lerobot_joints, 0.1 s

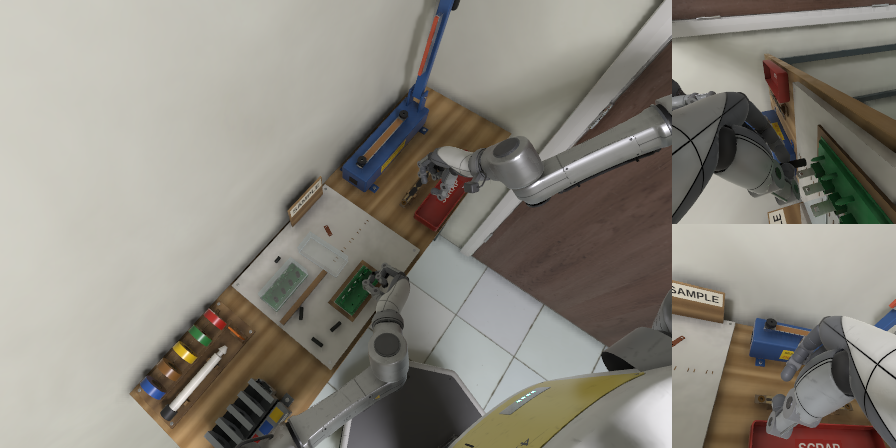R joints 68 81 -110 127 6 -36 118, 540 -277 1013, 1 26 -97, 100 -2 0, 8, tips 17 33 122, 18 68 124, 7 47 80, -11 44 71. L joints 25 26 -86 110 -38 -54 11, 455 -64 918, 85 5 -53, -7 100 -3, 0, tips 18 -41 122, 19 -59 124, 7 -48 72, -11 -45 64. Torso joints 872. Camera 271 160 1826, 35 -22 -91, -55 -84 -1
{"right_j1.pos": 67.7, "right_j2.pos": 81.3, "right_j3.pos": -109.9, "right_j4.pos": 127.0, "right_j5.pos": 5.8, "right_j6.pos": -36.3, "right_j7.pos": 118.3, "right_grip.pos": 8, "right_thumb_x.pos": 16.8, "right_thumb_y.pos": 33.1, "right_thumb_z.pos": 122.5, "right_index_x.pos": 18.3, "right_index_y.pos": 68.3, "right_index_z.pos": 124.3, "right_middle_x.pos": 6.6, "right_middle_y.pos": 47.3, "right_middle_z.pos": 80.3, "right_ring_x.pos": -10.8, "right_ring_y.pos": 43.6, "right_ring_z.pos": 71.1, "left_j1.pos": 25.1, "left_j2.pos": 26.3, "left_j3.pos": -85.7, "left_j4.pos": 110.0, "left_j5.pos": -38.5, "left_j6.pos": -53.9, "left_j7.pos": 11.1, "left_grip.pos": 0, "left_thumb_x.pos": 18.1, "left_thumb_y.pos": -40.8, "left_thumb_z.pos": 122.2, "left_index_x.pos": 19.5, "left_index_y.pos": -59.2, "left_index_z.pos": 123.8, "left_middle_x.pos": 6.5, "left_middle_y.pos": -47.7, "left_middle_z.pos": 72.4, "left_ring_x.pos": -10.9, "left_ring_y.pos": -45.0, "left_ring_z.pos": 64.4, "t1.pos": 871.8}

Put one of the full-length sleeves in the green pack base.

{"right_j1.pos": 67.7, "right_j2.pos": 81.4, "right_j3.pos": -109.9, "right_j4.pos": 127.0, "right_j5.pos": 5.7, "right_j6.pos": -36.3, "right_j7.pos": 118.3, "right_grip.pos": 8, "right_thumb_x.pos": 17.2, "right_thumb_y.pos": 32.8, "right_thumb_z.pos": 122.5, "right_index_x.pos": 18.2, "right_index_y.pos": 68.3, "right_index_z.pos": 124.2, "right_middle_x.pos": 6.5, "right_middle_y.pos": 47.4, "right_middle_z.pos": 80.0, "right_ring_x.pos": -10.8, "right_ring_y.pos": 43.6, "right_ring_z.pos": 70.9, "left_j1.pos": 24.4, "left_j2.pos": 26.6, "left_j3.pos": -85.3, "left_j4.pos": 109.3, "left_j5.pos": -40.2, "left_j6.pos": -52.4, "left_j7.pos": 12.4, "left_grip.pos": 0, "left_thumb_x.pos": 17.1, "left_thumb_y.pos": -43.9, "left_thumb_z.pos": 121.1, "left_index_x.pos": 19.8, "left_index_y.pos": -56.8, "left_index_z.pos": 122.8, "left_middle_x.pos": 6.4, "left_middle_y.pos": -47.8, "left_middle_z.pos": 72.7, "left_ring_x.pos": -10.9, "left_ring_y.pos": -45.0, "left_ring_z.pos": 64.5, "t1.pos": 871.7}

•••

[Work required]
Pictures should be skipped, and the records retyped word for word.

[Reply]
lerobot_joints, 0.1 s

R joints 68 81 -110 127 6 -36 118, 540 -277 1013, 1 26 -97, 100 -2 0, 8, tips 17 33 122, 18 68 124, 7 47 80, -11 44 71. L joints 25 26 -86 110 -38 -54 11, 455 -64 918, 85 5 -53, -7 100 -3, 0, tips 18 -41 122, 19 -59 124, 7 -48 72, -11 -45 64. Torso joints 872. Camera 271 160 1826, 35 -22 -91, -55 -84 -1
{"right_j1.pos": 67.7, "right_j2.pos": 81.3, "right_j3.pos": -109.9, "right_j4.pos": 127.0, "right_j5.pos": 5.8, "right_j6.pos": -36.3, "right_j7.pos": 118.3, "right_grip.pos": 8, "right_thumb_x.pos": 16.8, "right_thumb_y.pos": 33.1, "right_thumb_z.pos": 122.5, "right_index_x.pos": 18.3, "right_index_y.pos": 68.3, "right_index_z.pos": 124.3, "right_middle_x.pos": 6.6, "right_middle_y.pos": 47.3, "right_middle_z.pos": 80.3, "right_ring_x.pos": -10.8, "right_ring_y.pos": 43.6, "right_ring_z.pos": 71.1, "left_j1.pos": 25.1, "left_j2.pos": 26.3, "left_j3.pos": -85.7, "left_j4.pos": 110.0, "left_j5.pos": -38.5, "left_j6.pos": -53.9, "left_j7.pos": 11.1, "left_grip.pos": 0, "left_thumb_x.pos": 18.1, "left_thumb_y.pos": -40.8, "left_thumb_z.pos": 122.2, "left_index_x.pos": 19.5, "left_index_y.pos": -59.2, "left_index_z.pos": 123.8, "left_middle_x.pos": 6.5, "left_middle_y.pos": -47.7, "left_middle_z.pos": 72.4, "left_ring_x.pos": -10.9, "left_ring_y.pos": -45.0, "left_ring_z.pos": 64.4, "t1.pos": 871.8}

Put one of the full-length sleeves in the green pack base.

{"right_j1.pos": 67.7, "right_j2.pos": 81.4, "right_j3.pos": -109.9, "right_j4.pos": 127.0, "right_j5.pos": 5.7, "right_j6.pos": -36.3, "right_j7.pos": 118.3, "right_grip.pos": 8, "right_thumb_x.pos": 17.2, "right_thumb_y.pos": 32.8, "right_thumb_z.pos": 122.5, "right_index_x.pos": 18.2, "right_index_y.pos": 68.3, "right_index_z.pos": 124.2, "right_middle_x.pos": 6.5, "right_middle_y.pos": 47.4, "right_middle_z.pos": 80.0, "right_ring_x.pos": -10.8, "right_ring_y.pos": 43.6, "right_ring_z.pos": 70.9, "left_j1.pos": 24.4, "left_j2.pos": 26.6, "left_j3.pos": -85.3, "left_j4.pos": 109.3, "left_j5.pos": -40.2, "left_j6.pos": -52.4, "left_j7.pos": 12.4, "left_grip.pos": 0, "left_thumb_x.pos": 17.1, "left_thumb_y.pos": -43.9, "left_thumb_z.pos": 121.1, "left_index_x.pos": 19.8, "left_index_y.pos": -56.8, "left_index_z.pos": 122.8, "left_middle_x.pos": 6.4, "left_middle_y.pos": -47.8, "left_middle_z.pos": 72.7, "left_ring_x.pos": -10.9, "left_ring_y.pos": -45.0, "left_ring_z.pos": 64.5, "t1.pos": 871.7}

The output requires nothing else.